A student investigates the behaviour of a thermistor in a series circuit. The circuit consists of a 6.0 V battery, a 150 Ω resistor, an ammeter, and a thermistor, all connected in series. The student places the thermistor in a beaker of water and heats the water. They record the temperature of the water and the current in the circuit.

(a) State how the resistance of a negative temperature coefficient (NTC) thermistor changes as its temperature increases. [1]

(b) At a temperature of 20°C, the current in the circuit is 0.03 A. Calculate:

(i) the total resistance of the circuit. [2]

(ii) the resistance of the thermistor at 20°C. [2]

(c) At a temperature of 80°C, the resistance of the thermistor is 25 Ω. Calculate:

(i) the current in the circuit at 80°C. [2]

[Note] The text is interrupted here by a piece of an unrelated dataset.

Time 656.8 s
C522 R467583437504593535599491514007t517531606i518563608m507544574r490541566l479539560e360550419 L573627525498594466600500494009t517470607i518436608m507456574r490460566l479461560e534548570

(ii) the power dissipated in the 150 Ω resistor at 80°C. [2]

**Worked Solution:**

**(a)**
1. The resistance decreases. *NTC thermistors have a resistance that is inversely proportional to temperature.*

**How to earn full marks:**
- State that the resistance decreases.

**(b)**
(i)
1. Use Ohm's Law to calculate the total resistance: $R_{total} = \frac{V}{I} = \frac{6.0}{0.03} = 200 \Omega$. *Applying Ohm's Law to the entire circuit.*

**How to earn full marks:**
- Correctly apply Ohm's Law using the total voltage and the given current.
- Correct answer with correct units: $\boxed{200 \Omega}$

(ii)
1. Calculate the resistance of the thermistor: $R_{thermistor} = R_{total} - R_{resistor} = 200 - 150 = 50 \Omega$. *The total resistance is the sum of the resistor and thermistor resistances.*

**How to earn full marks:**
- Correctly subtract the resistor value from the total resistance calculated in part (b)(i).
- Correct answer with correct units: $\boxed{50 \Omega}$
- ECF from (b)(i) is allowed.

**(c)**
(i)
1. Calculate the total resistance: $R_{total} = 150 + 25 = 175 \Omega$. *Total resistance in a series circuit.*
2. Use Ohm's Law to calculate the current: $I = \frac{V}{R} = \frac{6.0}{175} = 0.0343 A$. *Applying Ohm's Law to the entire circuit.*

**How to earn full marks:**
- Correctly calculate the total resistance.
- Correctly apply Ohm's Law using the total voltage and total resistance.
- Correct answer with correct units: $\boxed{0.034 A}$ (3 s.f.)

(ii)
1. Use the power equation: $P = I^2R = (0.0343)^2 \times 150 = 0.176 W$. *Power dissipated is proportional to the square of the current and the resistance.*

**How to earn full marks:**
- Use the power equation $P = I^2R$.
- Correctly substitute values in the equation, using the current from (c)(i).
- Correct answer with correct units: $\boxed{0.176 W}$
- ECF from (c)(i) is allowed.

**Common Pitfall:** When dealing with thermistors, remember that their resistance changes with temperature. Don't assume the resistance is constant throughout the problem. Also, pay attention to the units and make sure you're using consistent units throughout your calculations.